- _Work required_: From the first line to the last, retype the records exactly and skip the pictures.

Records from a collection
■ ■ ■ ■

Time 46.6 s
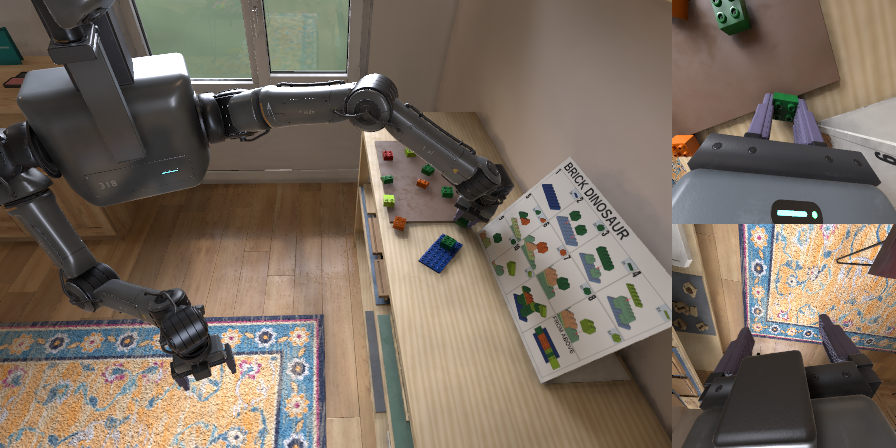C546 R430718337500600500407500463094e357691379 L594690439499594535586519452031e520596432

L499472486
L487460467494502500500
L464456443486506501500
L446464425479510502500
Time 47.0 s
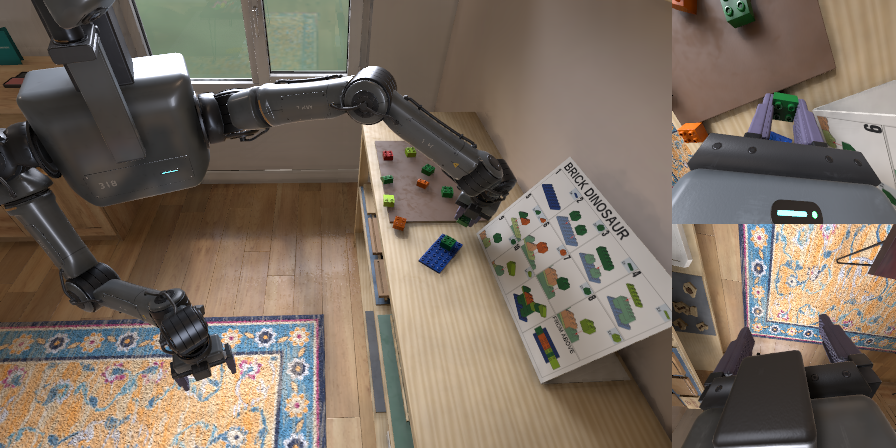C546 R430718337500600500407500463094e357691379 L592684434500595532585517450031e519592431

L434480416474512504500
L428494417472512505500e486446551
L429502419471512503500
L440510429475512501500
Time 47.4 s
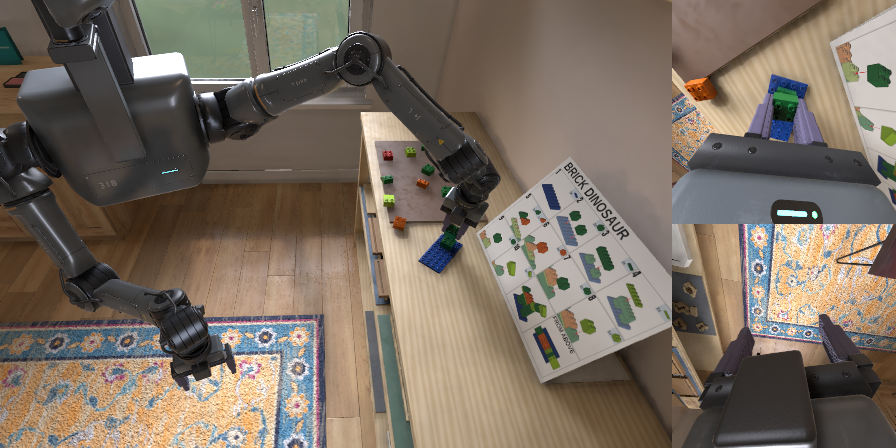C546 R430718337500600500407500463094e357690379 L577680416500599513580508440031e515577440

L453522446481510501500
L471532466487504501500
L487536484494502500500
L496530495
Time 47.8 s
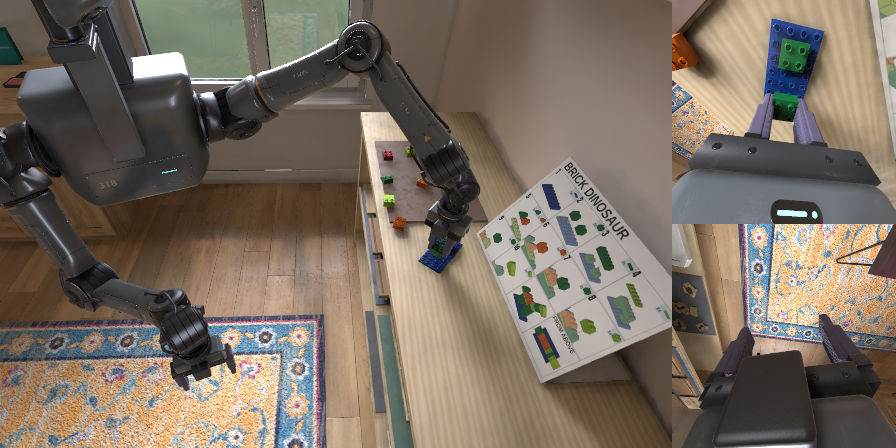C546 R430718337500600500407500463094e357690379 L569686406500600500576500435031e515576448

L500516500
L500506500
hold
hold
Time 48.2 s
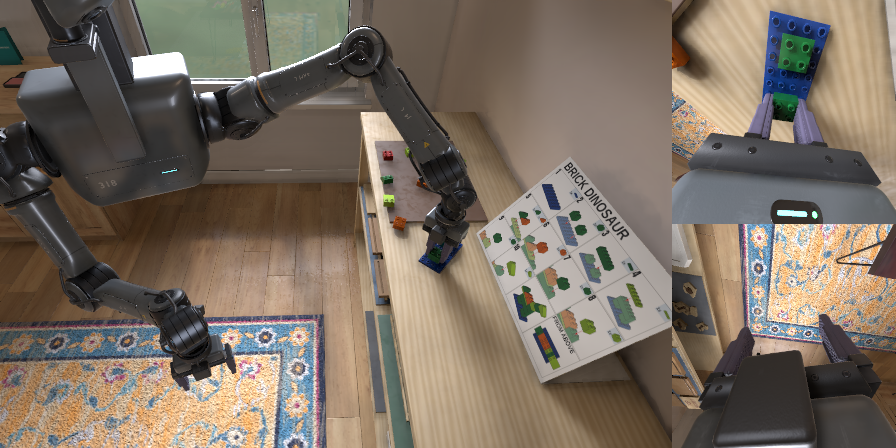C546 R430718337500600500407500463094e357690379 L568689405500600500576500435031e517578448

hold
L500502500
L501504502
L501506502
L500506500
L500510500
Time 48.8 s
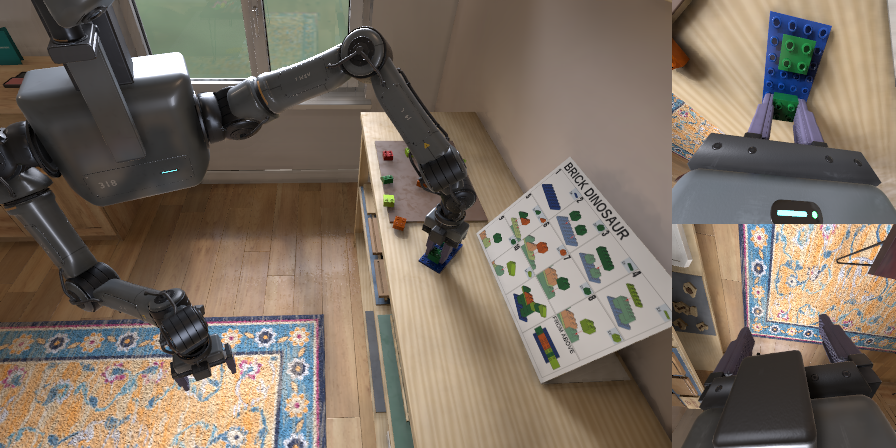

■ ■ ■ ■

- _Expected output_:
Time 46.6 s
C546 R430718337500600500407500463094e357691379 L594690439499594535586519452031e520596432

L499472486
L487460467494502500500
L464456443486506501500
L446464425479510502500
Time 47.0 s
C546 R430718337500600500407500463094e357691379 L592684434500595532585517450031e519592431

L434480416474512504500
L428494417472512505500e486446551
L429502419471512503500
L440510429475512501500
Time 47.4 s
C546 R430718337500600500407500463094e357690379 L577680416500599513580508440031e515577440

L453522446481510501500
L471532466487504501500
L487536484494502500500
L496530495
Time 47.8 s
C546 R430718337500600500407500463094e357690379 L569686406500600500576500435031e515576448

L500516500
L500506500
hold
hold
Time 48.2 s
C546 R430718337500600500407500463094e357690379 L568689405500600500576500435031e517578448

hold
L500502500
L501504502
L501506502
L500506500
L500510500
Time 48.8 s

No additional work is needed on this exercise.